Rapid Covid-19 tests are rebooting the economy as Bentley, Tata and John Lewis save a fortune with 15-minute swabs for staff.

  • John Lewis revealed it had conducted more than 45,700 tests with employees
  • Retailer said testing had saved 6,643 working days for 2,286 staff members
  • Firm is taking part in Government scheme which has paid for 1.5 million tests

Some of Britain’s biggest firms have prevented thousands of sick days and kept entire factories from shutdowns by rolling out rapid Covid-19 tests for staff. John Lewis, steelmaker Tata and carmakers Jaguar and Bentley saved hundreds of thousands of pounds after they set up schemes for employees. Business chiefs last night said that the stunning results from the mass workplace checks – which can take as little as 15 minutes – showed they can play a vital role in rebooting the economy.

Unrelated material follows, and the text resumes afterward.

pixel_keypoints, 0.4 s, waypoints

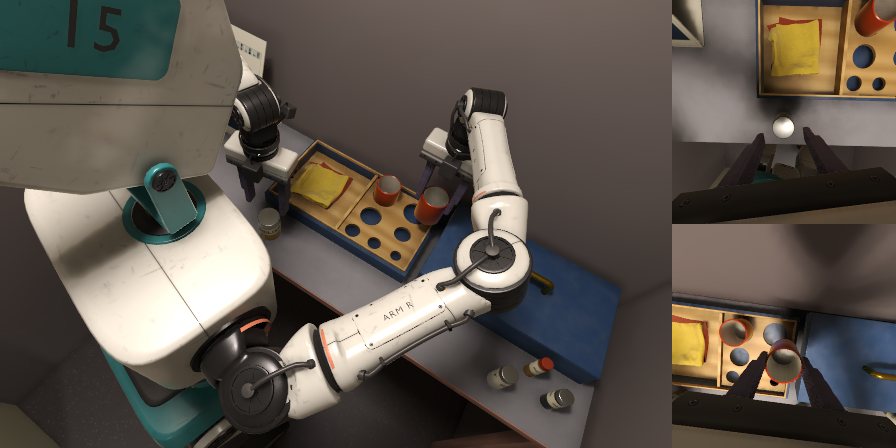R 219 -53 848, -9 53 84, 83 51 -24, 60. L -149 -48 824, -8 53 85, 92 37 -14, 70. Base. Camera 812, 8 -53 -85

John Lewis revealed it had conducted more than 45,700 tests, with fewer than one per cent of results positive. The retailer, which also runs Waitrose, said it had saved 6,643 working days for 2,286 employees. It is among the firms taking part in a Government pilot scheme which has so far paid for more than 1.5 million tests across the public and private sectors. Most firms are testing all staff without virus symptoms several times a week using ‘lateral flow’ tests, which can cost as little as £5 each. Those who have been in contact with Covid sufferers are allowed to keep going to work – rather than self-isolate – provided they test negative each day for seven consecutive days.

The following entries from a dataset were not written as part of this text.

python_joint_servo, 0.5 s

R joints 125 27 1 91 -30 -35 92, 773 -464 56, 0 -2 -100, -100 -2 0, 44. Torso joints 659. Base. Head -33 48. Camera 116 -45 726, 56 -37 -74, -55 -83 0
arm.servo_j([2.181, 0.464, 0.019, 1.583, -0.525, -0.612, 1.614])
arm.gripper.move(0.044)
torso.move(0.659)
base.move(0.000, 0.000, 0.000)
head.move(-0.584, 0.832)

John Lewis group operations director Andrew Murphy said such ‘daily contact testing’ had been a huge success at its 1,000-staff Magna Park campus near Milton Keynes in Buckinghamshire. He said bosses had seen ‘lower absence, lower cases, lower spread’. ‘That feels really exciting, if you think about what lateral flow tests … could do for the country at scale.’ Tata Steel said daily swabs had saved it ‘hundreds of thousands of pounds’ and avoided five potential stops in production at its steelworks in Port Talbot, South Wales. Including the use of mass testing, it has completed 5,627 checks and estimates that 12,500 work hours have been saved. Dean Magill, head of central operations at Tata Europe, said it would otherwise have been ‘very difficult to run the plant.’ Tata now plans to roll out the scheme to all its 18 UK sites.

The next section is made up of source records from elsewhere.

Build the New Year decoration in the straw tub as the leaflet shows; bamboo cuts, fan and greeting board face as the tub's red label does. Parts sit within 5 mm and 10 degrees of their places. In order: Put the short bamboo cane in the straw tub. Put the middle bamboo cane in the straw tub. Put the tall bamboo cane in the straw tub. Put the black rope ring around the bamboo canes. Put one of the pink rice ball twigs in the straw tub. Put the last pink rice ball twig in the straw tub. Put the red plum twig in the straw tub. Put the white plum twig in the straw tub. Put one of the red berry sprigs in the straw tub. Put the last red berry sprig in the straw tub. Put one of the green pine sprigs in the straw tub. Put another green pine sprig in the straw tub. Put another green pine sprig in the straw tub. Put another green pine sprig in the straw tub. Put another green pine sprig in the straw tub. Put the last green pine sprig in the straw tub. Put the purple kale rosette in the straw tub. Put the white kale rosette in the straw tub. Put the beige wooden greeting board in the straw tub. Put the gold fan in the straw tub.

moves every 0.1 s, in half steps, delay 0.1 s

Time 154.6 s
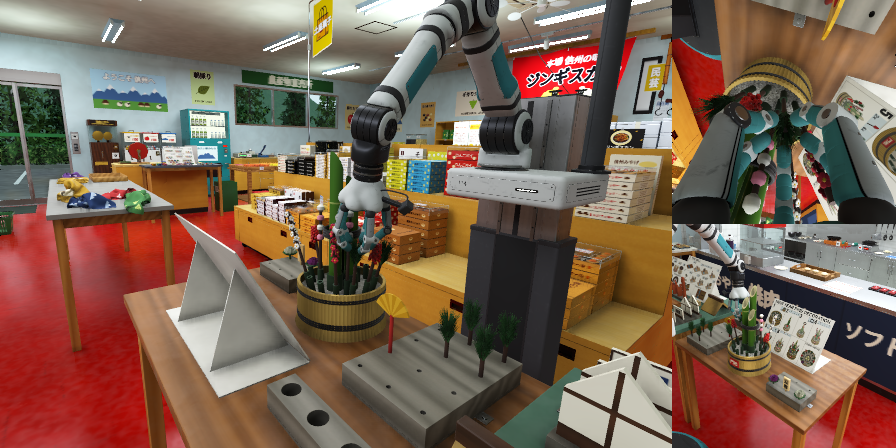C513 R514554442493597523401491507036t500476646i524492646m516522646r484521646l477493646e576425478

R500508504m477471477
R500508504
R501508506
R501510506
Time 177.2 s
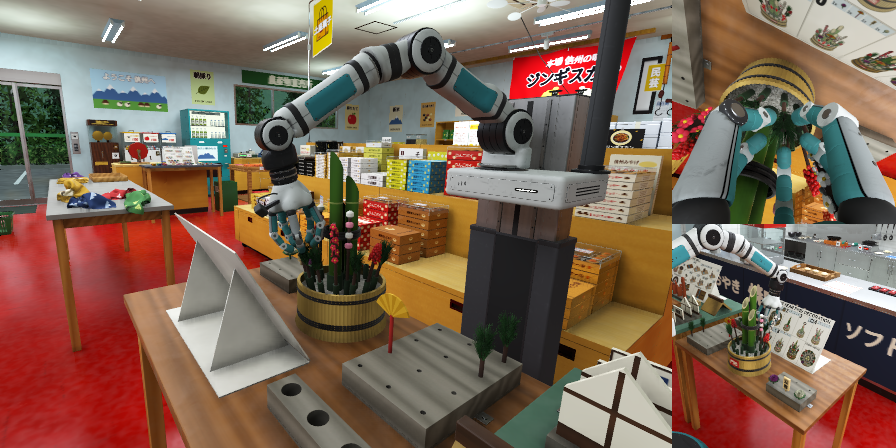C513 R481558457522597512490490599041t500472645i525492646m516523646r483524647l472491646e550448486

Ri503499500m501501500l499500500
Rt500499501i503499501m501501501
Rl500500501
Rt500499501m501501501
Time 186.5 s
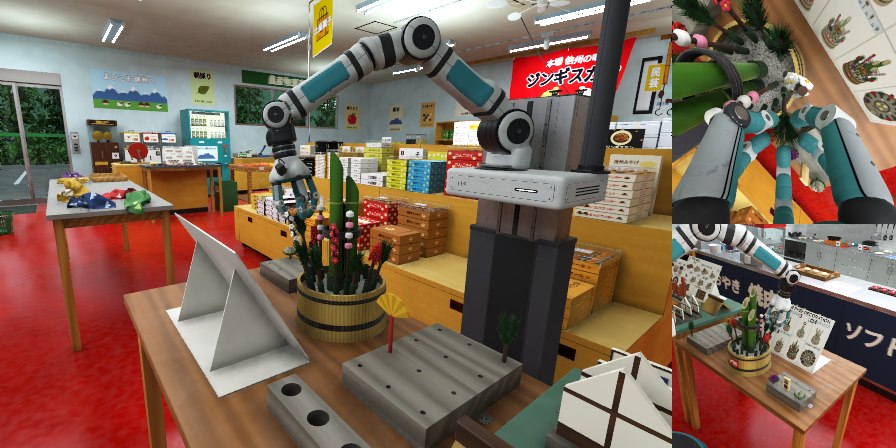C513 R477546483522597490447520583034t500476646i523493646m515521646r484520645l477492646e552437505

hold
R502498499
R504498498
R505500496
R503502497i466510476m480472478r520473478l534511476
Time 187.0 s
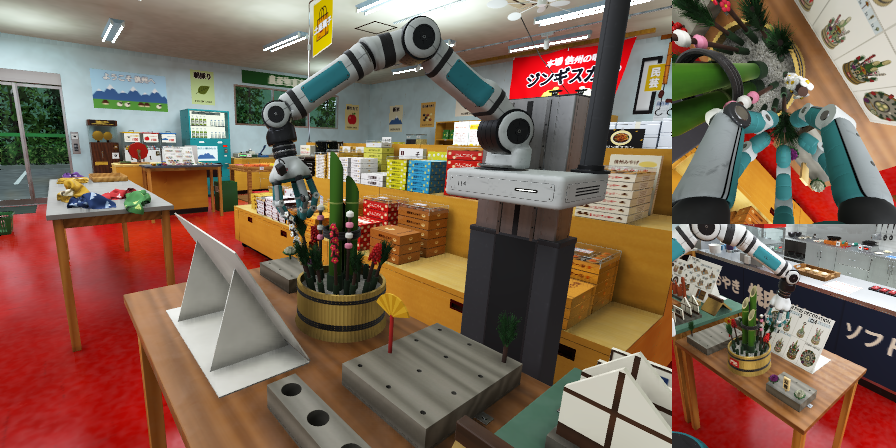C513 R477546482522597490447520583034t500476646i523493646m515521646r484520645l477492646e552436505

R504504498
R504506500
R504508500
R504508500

Luxury carmaker Bentley has provided nearly 15,000 tests to staff at its factory in Crewe, Cheshire, since May last year and said there had been no proven cases of transmission. Other large businesses including Royal Mail, Jaguar Land Rover, Octopus Energy, BAE Systems and Tate & Lyle Sugars are using testing regimes. However, research by the Confederation of British Industry shows 87 per cent of businesses are not following suit, citing a lack of expertise and logistical barriers.